“Gee, there’s nothing to it!” he murmured, drawing back and gazing up at the narrow opening through which the faint sounds evidently came. “I must get up there and have one look, at least. I then could hear, too, all that may be said. I’ll take a chance with these bars, by thunder, let come what may.”

Grasping two of them, Patsy found that they were firmly fixed in the stonework. Drawing himself up until he could place his feet on the stone sill, which was about four feet from the ground, he then stood erect and found that his eyes came directly opposite the opening at the top of the window.

Pressing nearer, still clutching the bars in order to maintain his position, with his sturdy figure outlined like a black silhouette against the lighted curtain, Patsy gazed cautiously into the room, with ears alert to catch every word that was uttered.

The room, like the exterior of the house, presented an appearance of remarkable solidarity. Huge timbers supported the dark oak ceiling, smoke-begrimed and defaced with age.

Two of the wainscoted walls were flanked with deep shelves, filled with bottles, vials, jugs, carboys, and no end of paraphernalia required in a chemist’s laboratory.

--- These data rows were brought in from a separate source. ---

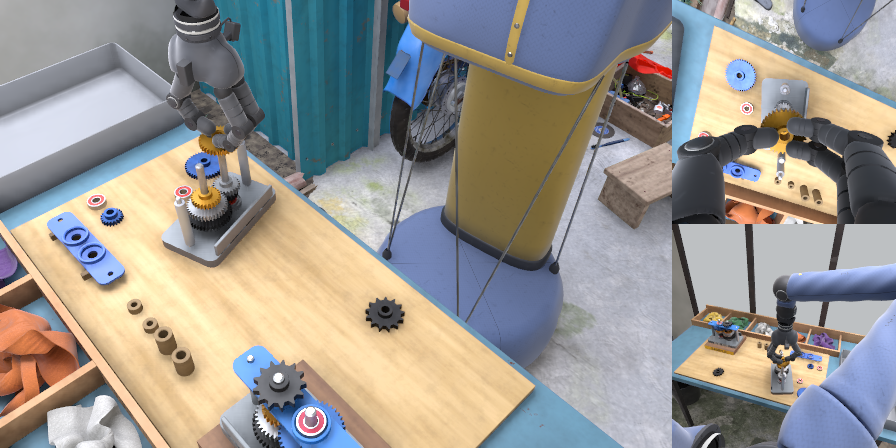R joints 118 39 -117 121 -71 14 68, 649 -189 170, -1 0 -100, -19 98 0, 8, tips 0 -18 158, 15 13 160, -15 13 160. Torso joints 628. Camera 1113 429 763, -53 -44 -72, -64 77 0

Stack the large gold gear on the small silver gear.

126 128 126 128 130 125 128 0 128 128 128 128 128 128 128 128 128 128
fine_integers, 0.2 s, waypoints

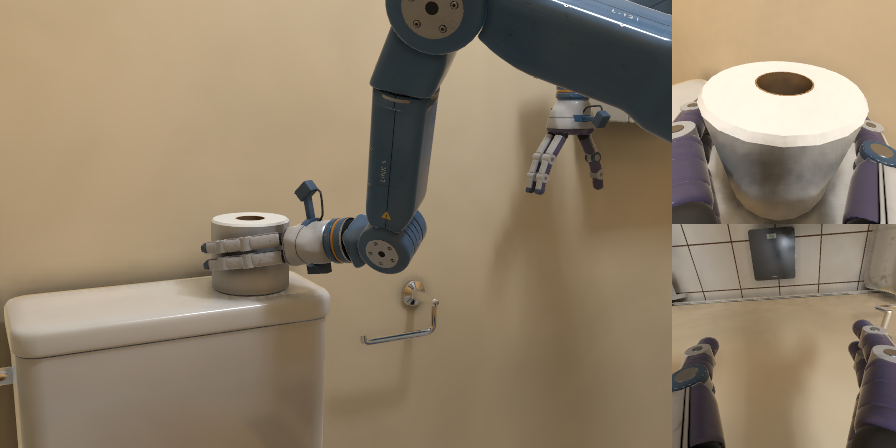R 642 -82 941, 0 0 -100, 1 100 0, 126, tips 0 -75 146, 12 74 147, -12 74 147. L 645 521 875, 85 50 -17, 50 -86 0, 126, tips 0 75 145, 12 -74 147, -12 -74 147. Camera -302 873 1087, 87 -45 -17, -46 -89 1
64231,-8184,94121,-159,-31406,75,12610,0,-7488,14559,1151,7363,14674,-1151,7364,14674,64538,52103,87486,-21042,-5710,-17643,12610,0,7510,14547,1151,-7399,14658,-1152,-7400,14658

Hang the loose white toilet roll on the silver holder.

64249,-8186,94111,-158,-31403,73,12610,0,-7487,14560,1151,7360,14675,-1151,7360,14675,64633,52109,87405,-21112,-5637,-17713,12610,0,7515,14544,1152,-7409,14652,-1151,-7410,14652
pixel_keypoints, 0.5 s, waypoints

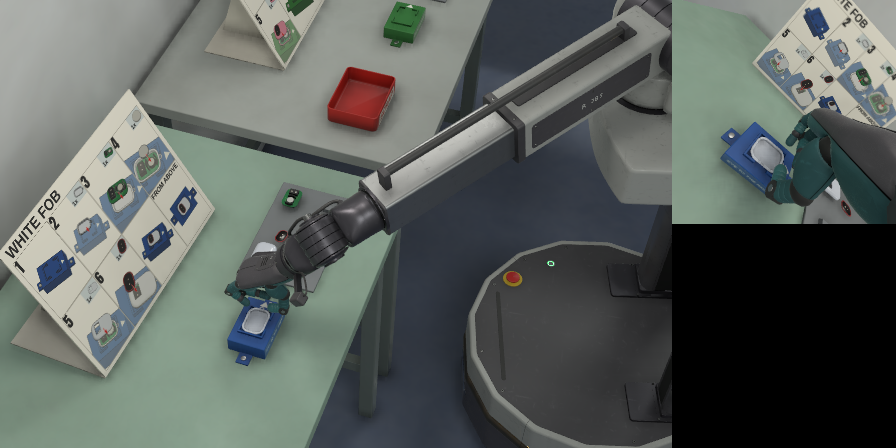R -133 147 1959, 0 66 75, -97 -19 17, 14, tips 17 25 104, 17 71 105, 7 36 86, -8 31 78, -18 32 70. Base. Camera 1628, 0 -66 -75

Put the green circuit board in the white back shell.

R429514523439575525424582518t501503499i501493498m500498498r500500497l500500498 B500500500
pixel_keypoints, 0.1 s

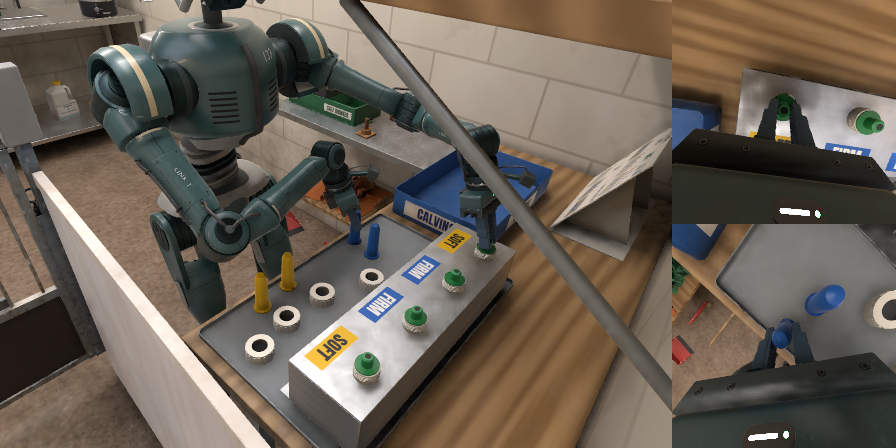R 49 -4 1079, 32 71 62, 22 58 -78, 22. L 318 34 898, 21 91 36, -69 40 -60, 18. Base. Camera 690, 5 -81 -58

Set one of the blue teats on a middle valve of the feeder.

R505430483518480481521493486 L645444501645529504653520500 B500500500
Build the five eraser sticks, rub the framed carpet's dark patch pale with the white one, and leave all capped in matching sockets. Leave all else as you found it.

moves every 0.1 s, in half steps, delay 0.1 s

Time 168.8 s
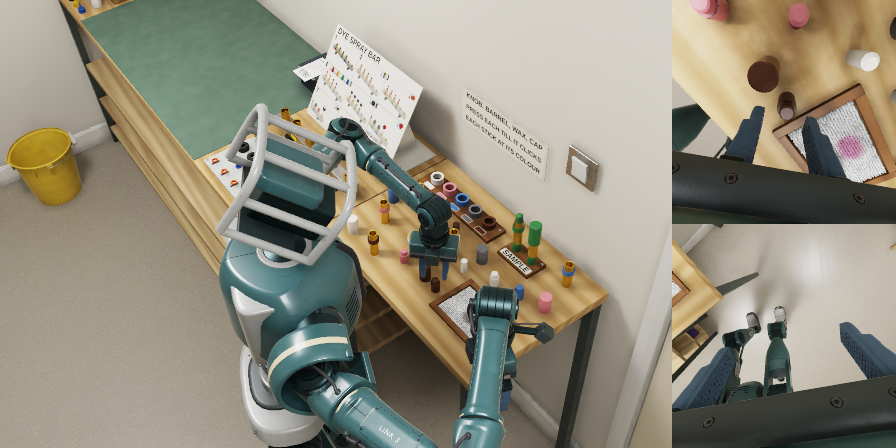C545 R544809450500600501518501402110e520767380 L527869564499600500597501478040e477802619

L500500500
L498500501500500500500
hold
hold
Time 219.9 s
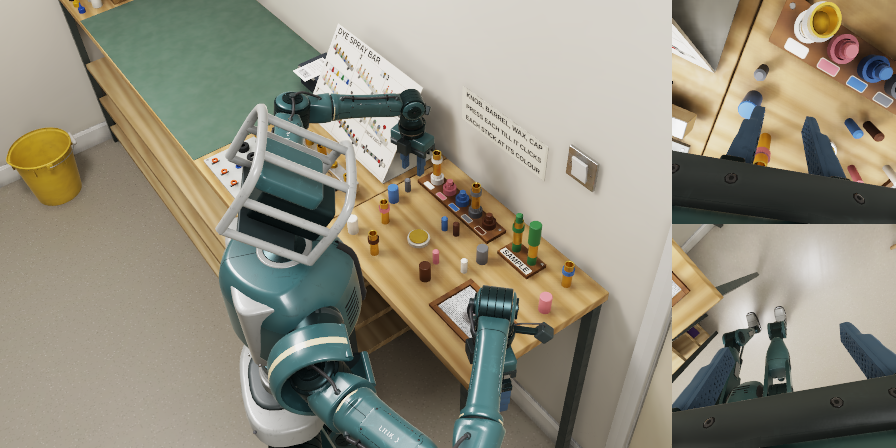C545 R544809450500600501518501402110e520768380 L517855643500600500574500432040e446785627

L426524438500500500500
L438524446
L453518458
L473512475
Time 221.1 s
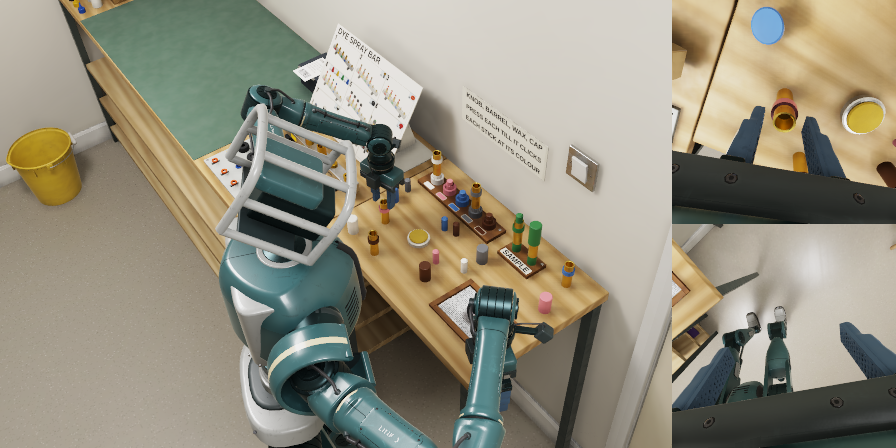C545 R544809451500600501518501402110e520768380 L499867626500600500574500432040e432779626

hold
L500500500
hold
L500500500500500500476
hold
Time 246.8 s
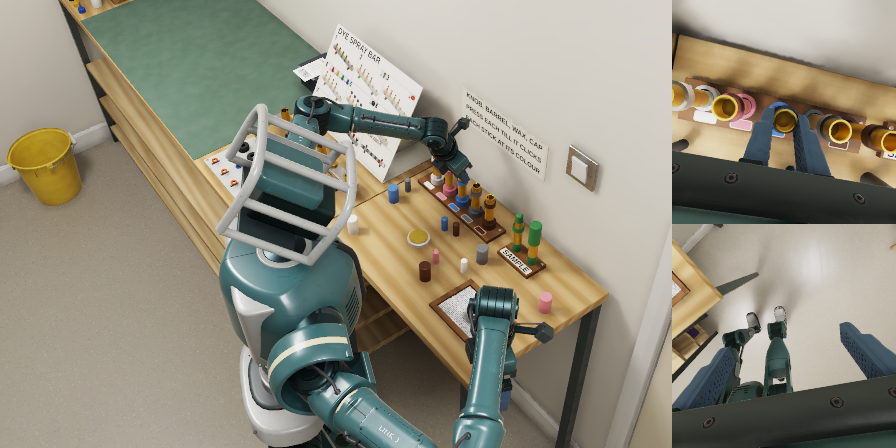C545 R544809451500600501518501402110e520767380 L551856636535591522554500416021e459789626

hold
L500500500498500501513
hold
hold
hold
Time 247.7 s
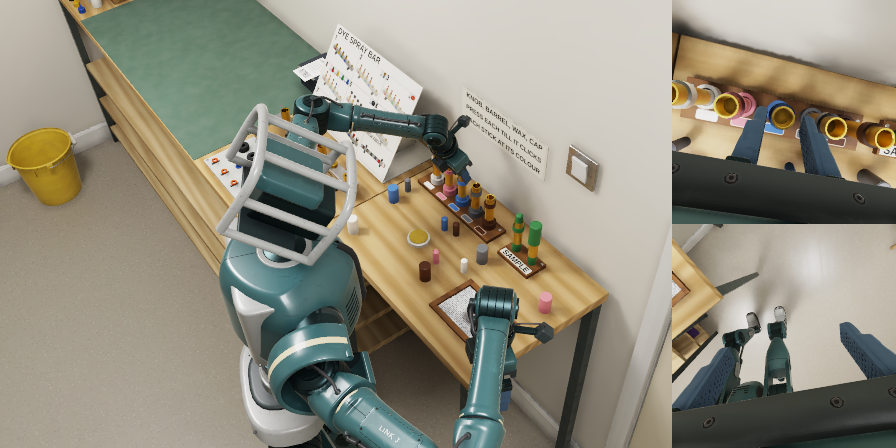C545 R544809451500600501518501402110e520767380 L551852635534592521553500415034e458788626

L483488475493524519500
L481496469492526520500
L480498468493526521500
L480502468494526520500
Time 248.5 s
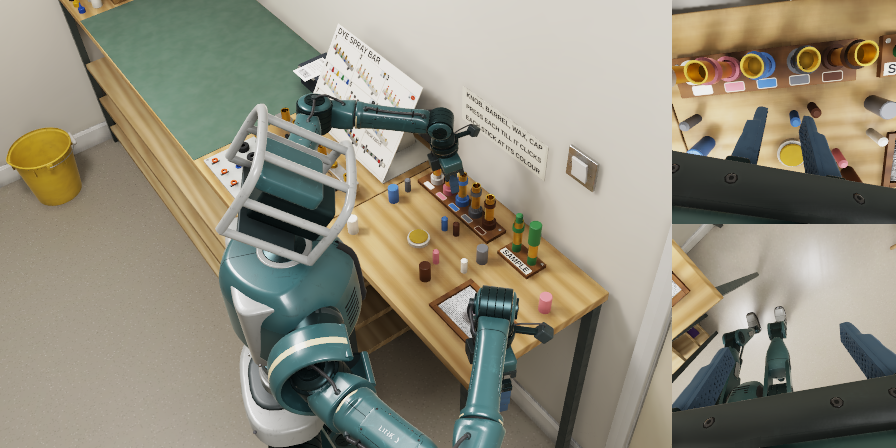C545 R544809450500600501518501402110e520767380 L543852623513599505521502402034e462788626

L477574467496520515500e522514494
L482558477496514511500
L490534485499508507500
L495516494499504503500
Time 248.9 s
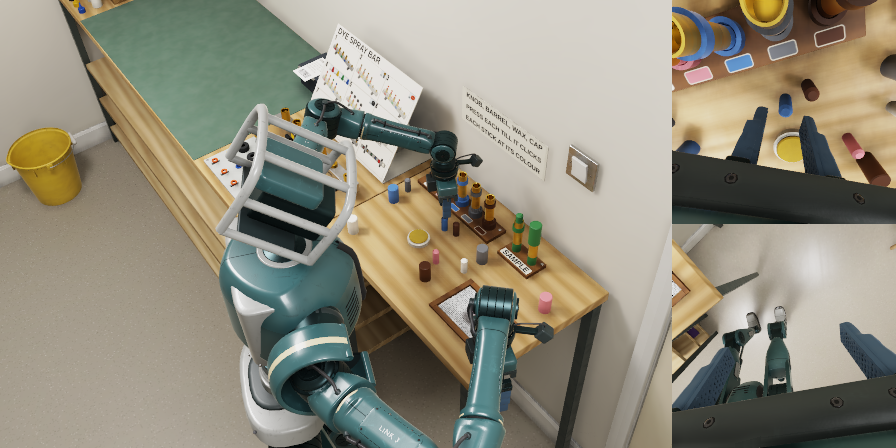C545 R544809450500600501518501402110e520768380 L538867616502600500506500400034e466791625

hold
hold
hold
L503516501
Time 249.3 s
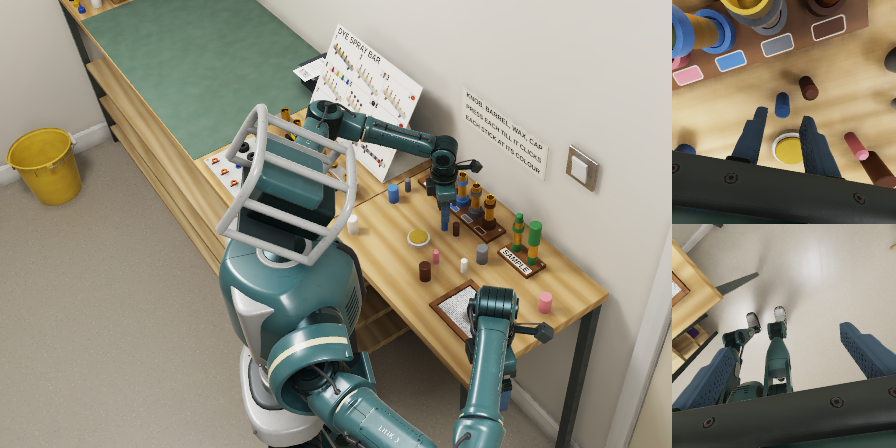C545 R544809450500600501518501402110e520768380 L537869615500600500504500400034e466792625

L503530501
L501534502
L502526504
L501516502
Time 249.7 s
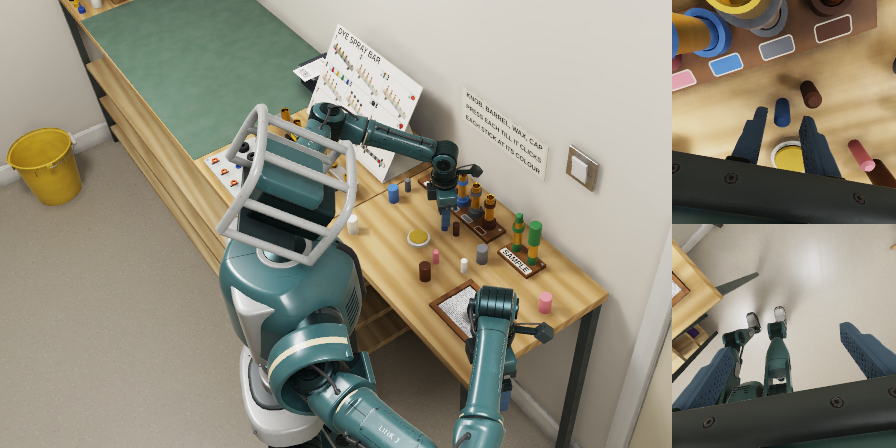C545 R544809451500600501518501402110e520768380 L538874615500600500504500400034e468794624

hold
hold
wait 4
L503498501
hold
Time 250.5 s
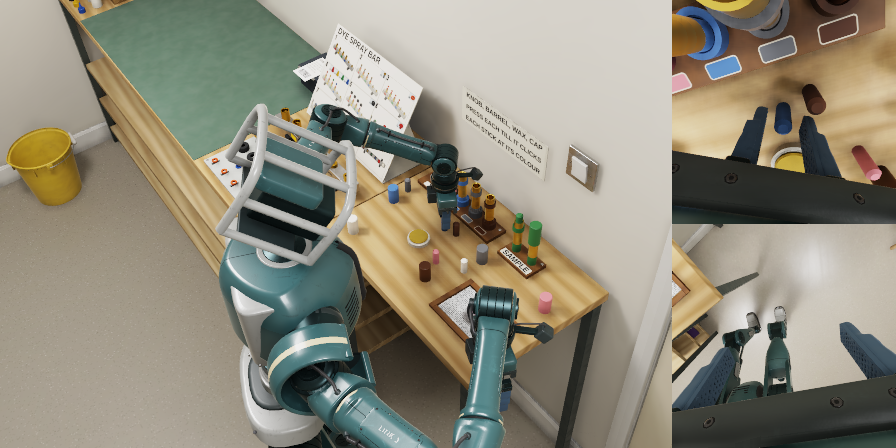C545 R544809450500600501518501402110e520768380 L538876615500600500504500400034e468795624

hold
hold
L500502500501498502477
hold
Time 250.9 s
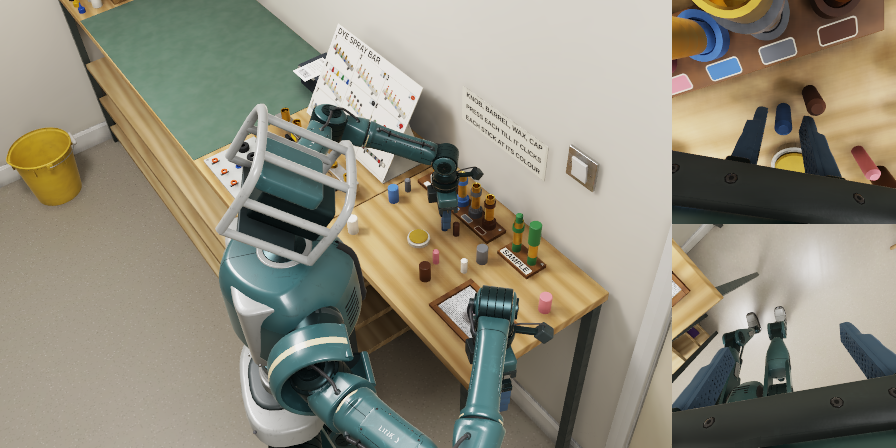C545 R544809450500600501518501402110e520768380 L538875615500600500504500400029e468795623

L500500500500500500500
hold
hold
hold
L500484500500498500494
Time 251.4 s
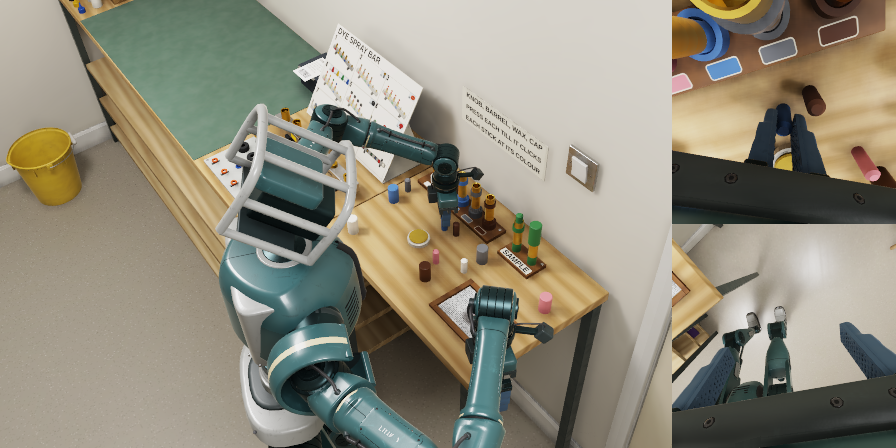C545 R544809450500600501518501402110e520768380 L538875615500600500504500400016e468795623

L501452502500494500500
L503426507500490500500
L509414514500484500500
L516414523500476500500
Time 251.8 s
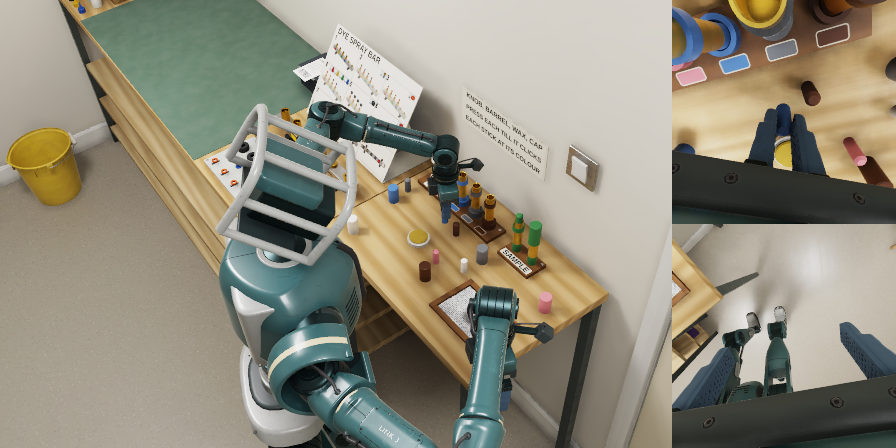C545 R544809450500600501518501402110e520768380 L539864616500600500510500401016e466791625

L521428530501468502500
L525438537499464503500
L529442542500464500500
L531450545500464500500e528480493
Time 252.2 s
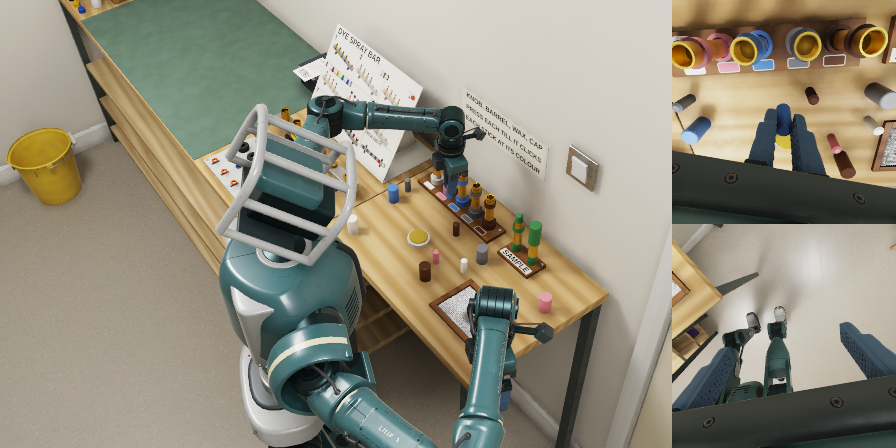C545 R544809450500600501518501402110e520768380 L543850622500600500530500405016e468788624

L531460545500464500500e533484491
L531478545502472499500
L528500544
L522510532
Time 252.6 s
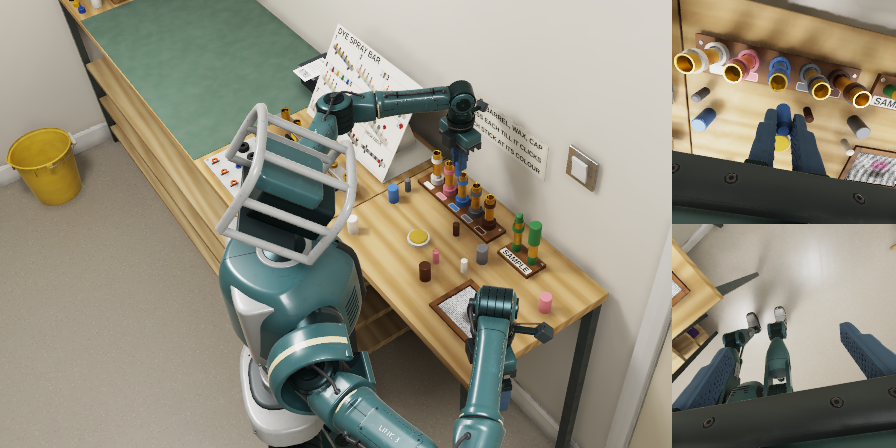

A zinc-covered table occupied one side of the room. It was littered with like articles. A Bunsen burner was in operation under a retort held in a tripod, and in which[Pg 23] a dark fluid was bubbling furiously, while drops of distillation fell slowly from the end of a metal coil into a vial placed to receive them.

All this was visible in the white light from several electric lamps, as were the faces and figures of the three occupants of the spacious room, which obviously was a chemist’s laboratory.

One was a gaunt, angular man of nearly sixty, with a wrinkled, hard-featured face, thin lips, and a square jaw, a hooked nose and sunken eyes, that gleamed and glittered venomously in their cavernous sockets.

It was, plainly enough, the face of a man whose life had been a continuous round, not of enjoyments, but of disappointments, until his nature had soured and his soul rebelled, and early ambition died from his calloused heart.

Another was a woman of about the same age and of much the same aspect, as if she had been the partner of his vain hopes and consequent woes, as indeed she had. Both were cheaply and carelessly clad, bordering close upon slovenly. They were seated on common wooden chairs near the zinc-covered table.